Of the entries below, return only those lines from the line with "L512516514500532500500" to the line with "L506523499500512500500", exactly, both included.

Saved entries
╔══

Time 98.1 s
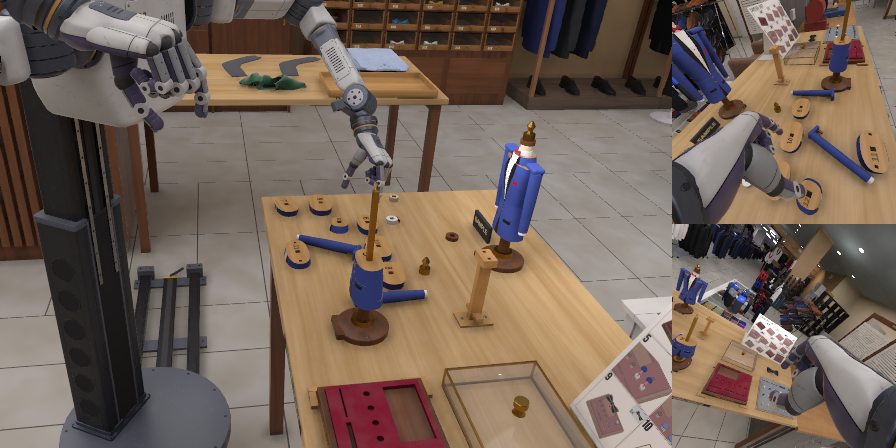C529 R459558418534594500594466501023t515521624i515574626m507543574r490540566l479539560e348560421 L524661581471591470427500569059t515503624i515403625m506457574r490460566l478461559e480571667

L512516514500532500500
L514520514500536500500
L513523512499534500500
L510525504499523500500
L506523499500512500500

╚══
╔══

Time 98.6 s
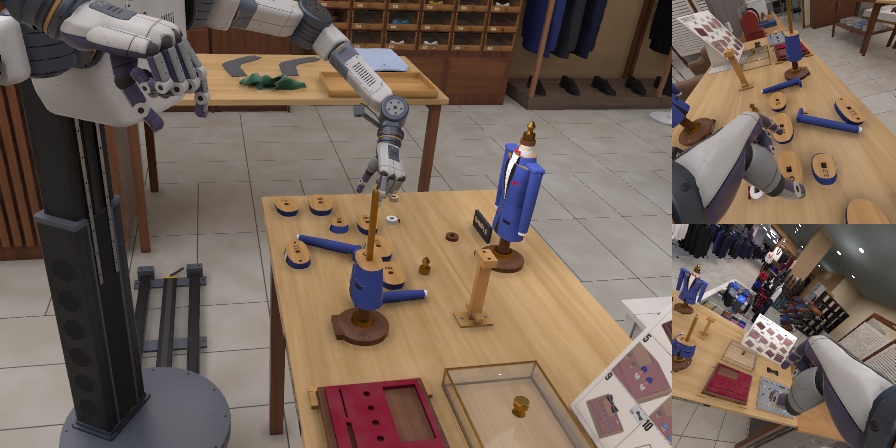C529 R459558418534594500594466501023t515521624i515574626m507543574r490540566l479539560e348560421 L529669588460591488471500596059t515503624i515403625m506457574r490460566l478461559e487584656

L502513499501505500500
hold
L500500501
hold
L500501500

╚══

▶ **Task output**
L512516514500532500500
L514520514500536500500
L513523512499534500500
L510525504499523500500
L506523499500512500500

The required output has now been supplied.